In Chapter 4 we investigated the contribution of particular regions of Ve1 to the activation of immune signaling through domain swaps between Ve1 with its non-functional homolog Ve2. Agroinfiltration, as well as stable Arabidopsis transformation, revealed that chimeras in which the first thirty eLRRs of Ve1 were replaced with those of Ve2 remain able to induce HR and activate Verticillium resistance. However, a truncated Ve1 protein that lacks the first 30 eLRRs is no longer functional. We speculate that the non-functional Ve2 receptor may still interact with the Ave1 effector in the eLRR domain, but fails to activate immune signaling due to a non-functional C-terminus.

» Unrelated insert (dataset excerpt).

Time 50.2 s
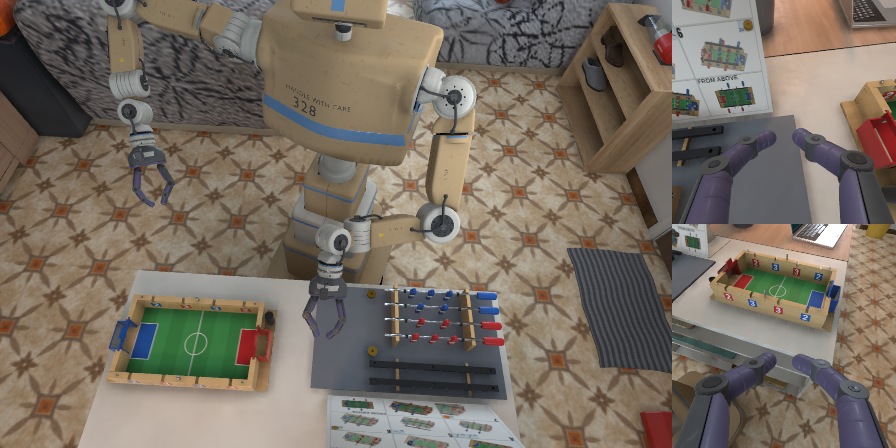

In Chapter 5, site-directed mutagenesis was employed to further investigate the eLRR domain of Ve1. We designed alanine scanning mutants in the solvent-exposed residues across the convex surface of the eLRR domain. In each mutant, two of the five solvent-exposed residues in β-sheet of a single eLRR were substituted into alanines. Functionality of the mutants through agroinfiltration and stable transformation of Arabidopsis revealed three eLRR regions that are potentially required for ligand specificity and for co-receptor interaction. In addition, alanine substitution was employed to evaluate role of putative protein-protein interaction and endocytosis motifs in the transmembrane domain and the cytoplasmic tail of the Ve1 protein. However, no requirement of these domains for Ve1 functionality could be demonstrated.
It has been demonstrated that eLRR-containing cell-surface immune receptors often recognize short peptide sequence stretches as epitopes of their ligands. In Chapter 6, we aimed to identify the surface epitope of the Verticilliumeffector Ave1 that is recognized by Ve1. Firstly, we assessed whether various Ave1 homologs are recognized by Ve1. Since we found that C-terminal fusion of a GFP tag to Ave1 compromised its recognition, we hypothesized that accessibility of the Ave1 C-terminus is essential for Ve1-mediated recognition. Ave1 truncations and domain swaps with Ave1 homologs that are not recognized by Ve1 showed that a nine amino acid sequence derived from the C-terminus of Ave1 is essential for recognition by Ve1. This nine amino acid epitope is sufficient to activate Ve1-mediated immunity.
In Chapter 7 the highlights of the thesis are discussed and placed in a broader perspective. The current understanding of eLRR-containing cell surface receptors is discussed, taking the findings of this thesis into account, with specific emphasis on ligand perception and receptor complex formation. In addition, future perspectives on the future are sketched, and novel research questions are posed aimed to obtain further insights into how Ve1 may form complexes with various co-receptors and how Ave1 contributes to Verticillium pathogenicity.